KEYWORDS: Speech Recognition; Speech Segmentation; Spectral Transition Measure (STM); Phoneme Segmentation

Copy the following to cite this article:

Geetha K, Vadivel R. Phoneme Segmentation of Tamil Speech Signals Using Spectral Transition Measure. Orient.J. Comp. Sci. and Technol;10(1)

Copy the following to cite this URL:

Geetha K, Vadivel R. Phoneme Segmentation of Tamil Speech Signals Using Spectral Transition Measure. Orient.J. Comp. Sci. and Technol;10(1). Available from: http://www.computerscijournal.org/?p=4819

Introduction

In Natural Languages, speech is considered as the sequential link of phonemes. The automatic segmentation of speech using only the phoneme sequence is an important task, especially if manually pre-segmented sentences are not available for training. The availability of segmented speech databases is useful for many purposes, mainly for the training of phoneme-based speech recognizers[1]. Such an automatic segmentation can be used as the primary input data to train other more powerful systems like those based on Hidden Markov Models or Artificial Neural Networks[2].

In linguistics, a phoneme is defined as the minimal information bearing distinct unit[3]. In the acoustic realization, it is uncertain to define phoneme boundaries. In the short-time representation, the speech signal is considered stationary and the voiced segments quasi-periodic. In statistical phoneme segmentation, it is assumed that the properties of the speech signal change when transition occurs from one phoneme to the next phoneme. But in reality, the transitions occur smoothly due to the influence of the adjacent phonemes.

Automatic Speech Segmentation (ASS) methods can be classified into two categories. In the first category the basic acoustic unit that the Automatic Speech Recognition(ASR) can handle will be kept as transcription of the speech.
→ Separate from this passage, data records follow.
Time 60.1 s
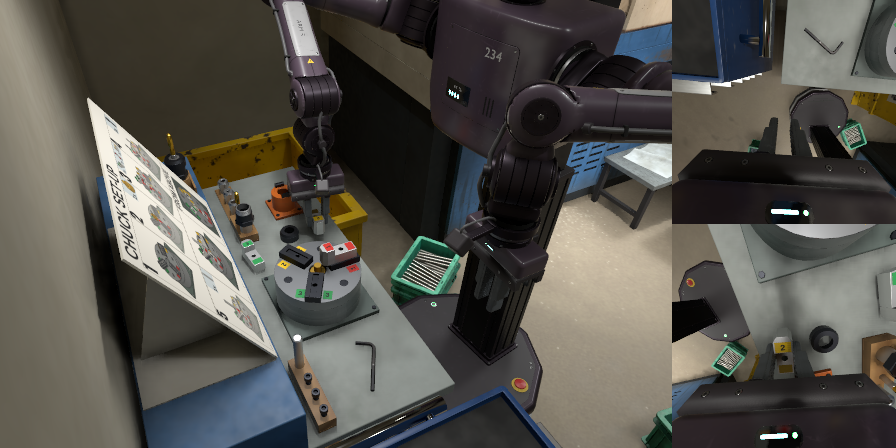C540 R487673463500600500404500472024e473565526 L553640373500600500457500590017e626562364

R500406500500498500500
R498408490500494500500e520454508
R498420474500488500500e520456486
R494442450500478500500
Segmentation algorithms can use this transcription to find the sub word boundaries and the number of subunits in it. In the second case, there will be no linguistic knowledge prior. This type of Speech segmentation algorithms also called as blind segmentation algorithms in which the number of sub word units and the boundaries found based on the acoustic cues only[4].

In Modern ASR approaches, the concatenation principle is used to represent words by its successive phonemes. Since phonemes are context dependent, context dependent model such as triphone, demiphone are also proposed in which the fundamental unit is phoneme and the words are represented in the pronunciation lexicon as concatenations of phonemes[5].

Related Work

Sharma and Mammone[6] designed a Level Building Dynamic Programming (LBDP) based speech segmentation, a dynamic programming based algorithm to optimally locate the sub-word boundaries by minimizing distortion metric. They have proposed a novel blind speech segmentation procedure to determine the optimal number of sub-word units present in the given speech sample as well as the boundary locations based on acoustic cues, without any linguistic knowledge.
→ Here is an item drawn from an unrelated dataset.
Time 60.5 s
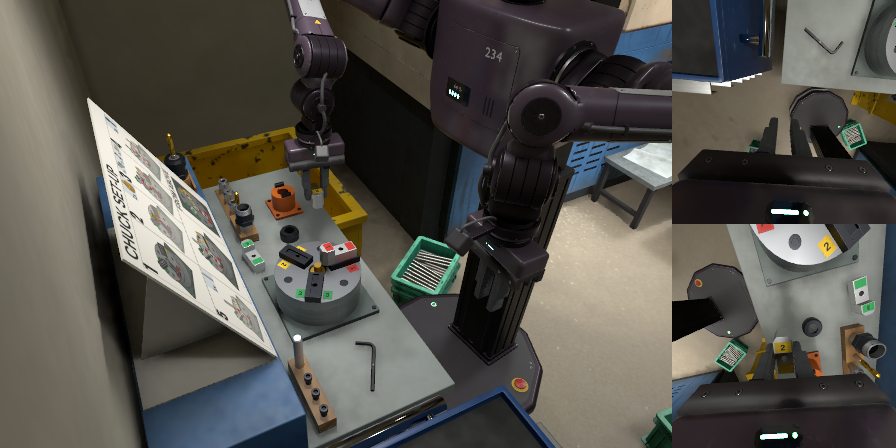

Odette Scharenborg[7] et al. investigated the fundamental problems in unsupervised segmentation algorithms. The authors have compared phoneme segment obtained using only the acoustic information derived from the signal with a reference segment created by human annotators. From the experiments, it is concluded that the acoustic change is a fairly good indicator of segment boundaries and proved that the errors are related to segment duration, sequences of similar segments, and inherently dynamic phones. To improve the unsupervised automatic speech segmentation, instead of using one-stage bottom-up segmentation method, it is suggested to propose two-stage segmentation methods which uses both bottom –up data extracted from speech signal and automatically derived top-down information.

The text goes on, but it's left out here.